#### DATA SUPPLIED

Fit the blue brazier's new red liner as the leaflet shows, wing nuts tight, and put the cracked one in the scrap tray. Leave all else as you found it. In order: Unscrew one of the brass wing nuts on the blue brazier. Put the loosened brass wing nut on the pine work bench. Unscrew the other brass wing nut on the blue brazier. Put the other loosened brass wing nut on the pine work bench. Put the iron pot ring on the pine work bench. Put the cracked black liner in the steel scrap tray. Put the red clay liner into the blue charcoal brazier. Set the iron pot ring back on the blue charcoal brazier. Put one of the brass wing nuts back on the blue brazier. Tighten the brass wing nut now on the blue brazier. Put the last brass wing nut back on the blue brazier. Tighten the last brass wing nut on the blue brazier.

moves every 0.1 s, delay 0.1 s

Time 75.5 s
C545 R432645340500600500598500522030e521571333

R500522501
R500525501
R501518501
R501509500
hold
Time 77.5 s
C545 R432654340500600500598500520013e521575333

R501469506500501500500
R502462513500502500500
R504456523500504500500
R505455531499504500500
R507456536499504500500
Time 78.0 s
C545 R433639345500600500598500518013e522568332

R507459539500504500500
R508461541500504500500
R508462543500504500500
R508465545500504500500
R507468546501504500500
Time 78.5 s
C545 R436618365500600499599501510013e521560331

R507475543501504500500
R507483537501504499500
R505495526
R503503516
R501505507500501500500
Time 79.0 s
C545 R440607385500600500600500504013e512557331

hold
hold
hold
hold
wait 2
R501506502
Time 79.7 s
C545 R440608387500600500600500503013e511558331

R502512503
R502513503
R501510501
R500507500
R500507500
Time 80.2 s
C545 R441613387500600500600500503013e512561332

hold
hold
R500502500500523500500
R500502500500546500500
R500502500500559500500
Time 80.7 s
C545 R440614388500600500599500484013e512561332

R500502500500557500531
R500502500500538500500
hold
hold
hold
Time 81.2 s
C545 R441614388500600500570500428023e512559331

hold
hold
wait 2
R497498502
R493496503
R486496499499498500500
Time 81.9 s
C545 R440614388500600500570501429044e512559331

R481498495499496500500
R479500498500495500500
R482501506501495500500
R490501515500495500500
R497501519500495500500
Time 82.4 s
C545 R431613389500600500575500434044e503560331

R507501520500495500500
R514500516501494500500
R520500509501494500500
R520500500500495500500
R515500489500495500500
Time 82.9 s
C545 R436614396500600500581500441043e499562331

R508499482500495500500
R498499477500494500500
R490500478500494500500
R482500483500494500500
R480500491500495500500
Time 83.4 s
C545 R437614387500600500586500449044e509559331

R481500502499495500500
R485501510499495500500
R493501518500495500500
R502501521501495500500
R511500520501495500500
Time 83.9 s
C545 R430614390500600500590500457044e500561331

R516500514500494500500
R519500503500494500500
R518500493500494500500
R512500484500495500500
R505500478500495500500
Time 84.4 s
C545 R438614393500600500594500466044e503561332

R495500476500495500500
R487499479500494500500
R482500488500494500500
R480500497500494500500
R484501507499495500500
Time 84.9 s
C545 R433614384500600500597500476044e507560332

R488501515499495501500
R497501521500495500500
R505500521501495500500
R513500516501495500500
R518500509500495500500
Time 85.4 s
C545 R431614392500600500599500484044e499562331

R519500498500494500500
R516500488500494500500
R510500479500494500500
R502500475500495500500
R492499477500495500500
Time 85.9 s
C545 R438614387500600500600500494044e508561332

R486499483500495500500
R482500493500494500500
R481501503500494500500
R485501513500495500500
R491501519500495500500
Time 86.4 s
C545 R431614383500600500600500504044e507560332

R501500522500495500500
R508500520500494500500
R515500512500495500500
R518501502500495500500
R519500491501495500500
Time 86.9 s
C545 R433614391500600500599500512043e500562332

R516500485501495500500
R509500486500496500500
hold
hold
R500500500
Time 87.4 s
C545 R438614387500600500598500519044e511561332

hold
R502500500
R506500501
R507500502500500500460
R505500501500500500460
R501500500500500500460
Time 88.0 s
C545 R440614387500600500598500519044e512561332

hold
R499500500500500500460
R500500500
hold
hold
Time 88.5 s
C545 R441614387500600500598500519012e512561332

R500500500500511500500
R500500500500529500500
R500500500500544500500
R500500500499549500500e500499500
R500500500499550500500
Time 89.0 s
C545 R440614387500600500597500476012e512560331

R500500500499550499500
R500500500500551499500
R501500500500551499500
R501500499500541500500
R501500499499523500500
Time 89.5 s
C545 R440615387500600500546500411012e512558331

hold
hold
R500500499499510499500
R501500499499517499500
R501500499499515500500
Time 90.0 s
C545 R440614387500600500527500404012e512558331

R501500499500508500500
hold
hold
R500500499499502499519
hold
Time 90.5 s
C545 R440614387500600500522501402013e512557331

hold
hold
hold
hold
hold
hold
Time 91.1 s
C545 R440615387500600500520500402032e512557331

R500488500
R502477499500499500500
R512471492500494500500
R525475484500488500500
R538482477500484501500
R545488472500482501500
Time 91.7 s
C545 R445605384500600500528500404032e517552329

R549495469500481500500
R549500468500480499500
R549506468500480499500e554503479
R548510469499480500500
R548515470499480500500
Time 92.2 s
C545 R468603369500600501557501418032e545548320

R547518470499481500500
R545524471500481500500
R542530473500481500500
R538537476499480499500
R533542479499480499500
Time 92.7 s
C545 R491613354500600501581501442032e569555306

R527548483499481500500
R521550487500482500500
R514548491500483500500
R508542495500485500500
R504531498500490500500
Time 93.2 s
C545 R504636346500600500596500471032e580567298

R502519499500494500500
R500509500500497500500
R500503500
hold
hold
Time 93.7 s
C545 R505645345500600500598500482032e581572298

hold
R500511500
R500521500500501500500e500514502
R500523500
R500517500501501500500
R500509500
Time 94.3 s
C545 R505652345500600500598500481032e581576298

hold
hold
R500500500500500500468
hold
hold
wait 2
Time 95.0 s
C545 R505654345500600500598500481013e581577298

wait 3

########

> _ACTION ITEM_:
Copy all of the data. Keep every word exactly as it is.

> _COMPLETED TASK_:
Fit the blue brazier's new red liner as the leaflet shows, wing nuts tight, and put the cracked one in the scrap tray. Leave all else as you found it. In order: Unscrew one of the brass wing nuts on the blue brazier. Put the loosened brass wing nut on the pine work bench. Unscrew the other brass wing nut on the blue brazier. Put the other loosened brass wing nut on the pine work bench. Put the iron pot ring on the pine work bench. Put the cracked black liner in the steel scrap tray. Put the red clay liner into the blue charcoal brazier. Set the iron pot ring back on the blue charcoal brazier. Put one of the brass wing nuts back on the blue brazier. Tighten the brass wing nut now on the blue brazier. Put the last brass wing nut back on the blue brazier. Tighten the last brass wing nut on the blue brazier.

moves every 0.1 s, delay 0.1 s

Time 75.5 s
C545 R432645340500600500598500522030e521571333

R500522501
R500525501
R501518501
R501509500
hold
Time 77.5 s
C545 R432654340500600500598500520013e521575333

R501469506500501500500
R502462513500502500500
R504456523500504500500
R505455531499504500500
R507456536499504500500
Time 78.0 s
C545 R433639345500600500598500518013e522568332

R507459539500504500500
R508461541500504500500
R508462543500504500500
R508465545500504500500
R507468546501504500500
Time 78.5 s
C545 R436618365500600499599501510013e521560331

R507475543501504500500
R507483537501504499500
R505495526
R503503516
R501505507500501500500
Time 79.0 s
C545 R440607385500600500600500504013e512557331

hold
hold
hold
hold
wait 2
R501506502
Time 79.7 s
C545 R440608387500600500600500503013e511558331

R502512503
R502513503
R501510501
R500507500
R500507500
Time 80.2 s
C545 R441613387500600500600500503013e512561332

hold
hold
R500502500500523500500
R500502500500546500500
R500502500500559500500
Time 80.7 s
C545 R440614388500600500599500484013e512561332

R500502500500557500531
R500502500500538500500
hold
hold
hold
Time 81.2 s
C545 R441614388500600500570500428023e512559331

hold
hold
wait 2
R497498502
R493496503
R486496499499498500500
Time 81.9 s
C545 R440614388500600500570501429044e512559331

R481498495499496500500
R479500498500495500500
R482501506501495500500
R490501515500495500500
R497501519500495500500
Time 82.4 s
C545 R431613389500600500575500434044e503560331

R507501520500495500500
R514500516501494500500
R520500509501494500500
R520500500500495500500
R515500489500495500500
Time 82.9 s
C545 R436614396500600500581500441043e499562331

R508499482500495500500
R498499477500494500500
R490500478500494500500
R482500483500494500500
R480500491500495500500
Time 83.4 s
C545 R437614387500600500586500449044e509559331

R481500502499495500500
R485501510499495500500
R493501518500495500500
R502501521501495500500
R511500520501495500500
Time 83.9 s
C545 R430614390500600500590500457044e500561331

R516500514500494500500
R519500503500494500500
R518500493500494500500
R512500484500495500500
R505500478500495500500
Time 84.4 s
C545 R438614393500600500594500466044e503561332

R495500476500495500500
R487499479500494500500
R482500488500494500500
R480500497500494500500
R484501507499495500500
Time 84.9 s
C545 R433614384500600500597500476044e507560332

R488501515499495501500
R497501521500495500500
R505500521501495500500
R513500516501495500500
R518500509500495500500
Time 85.4 s
C545 R431614392500600500599500484044e499562331

R519500498500494500500
R516500488500494500500
R510500479500494500500
R502500475500495500500
R492499477500495500500
Time 85.9 s
C545 R438614387500600500600500494044e508561332

R486499483500495500500
R482500493500494500500
R481501503500494500500
R485501513500495500500
R491501519500495500500
Time 86.4 s
C545 R431614383500600500600500504044e507560332

R501500522500495500500
R508500520500494500500
R515500512500495500500
R518501502500495500500
R519500491501495500500
Time 86.9 s
C545 R433614391500600500599500512043e500562332

R516500485501495500500
R509500486500496500500
hold
hold
R500500500
Time 87.4 s
C545 R438614387500600500598500519044e511561332

hold
R502500500
R506500501
R507500502500500500460
R505500501500500500460
R501500500500500500460
Time 88.0 s
C545 R440614387500600500598500519044e512561332

hold
R499500500500500500460
R500500500
hold
hold
Time 88.5 s
C545 R441614387500600500598500519012e512561332

R500500500500511500500
R500500500500529500500
R500500500500544500500
R500500500499549500500e500499500
R500500500499550500500
Time 89.0 s
C545 R440614387500600500597500476012e512560331

R500500500499550499500
R500500500500551499500
R501500500500551499500
R501500499500541500500
R501500499499523500500
Time 89.5 s
C545 R440615387500600500546500411012e512558331

hold
hold
R500500499499510499500
R501500499499517499500
R501500499499515500500
Time 90.0 s
C545 R440614387500600500527500404012e512558331

R501500499500508500500
hold
hold
R500500499499502499519
hold
Time 90.5 s
C545 R440614387500600500522501402013e512557331

hold
hold
hold
hold
hold
hold
Time 91.1 s
C545 R440615387500600500520500402032e512557331

R500488500
R502477499500499500500
R512471492500494500500
R525475484500488500500
R538482477500484501500
R545488472500482501500
Time 91.7 s
C545 R445605384500600500528500404032e517552329

R549495469500481500500
R549500468500480499500
R549506468500480499500e554503479
R548510469499480500500
R548515470499480500500
Time 92.2 s
C545 R468603369500600501557501418032e545548320

R547518470499481500500
R545524471500481500500
R542530473500481500500
R538537476499480499500
R533542479499480499500
Time 92.7 s
C545 R491613354500600501581501442032e569555306

R527548483499481500500
R521550487500482500500
R514548491500483500500
R508542495500485500500
R504531498500490500500
Time 93.2 s
C545 R504636346500600500596500471032e580567298

R502519499500494500500
R500509500500497500500
R500503500
hold
hold
Time 93.7 s
C545 R505645345500600500598500482032e581572298

hold
R500511500
R500521500500501500500e500514502
R500523500
R500517500501501500500
R500509500
Time 94.3 s
C545 R505652345500600500598500481032e581576298

hold
hold
R500500500500500500468
hold
hold
wait 2
Time 95.0 s
C545 R505654345500600500598500481013e581577298

wait 3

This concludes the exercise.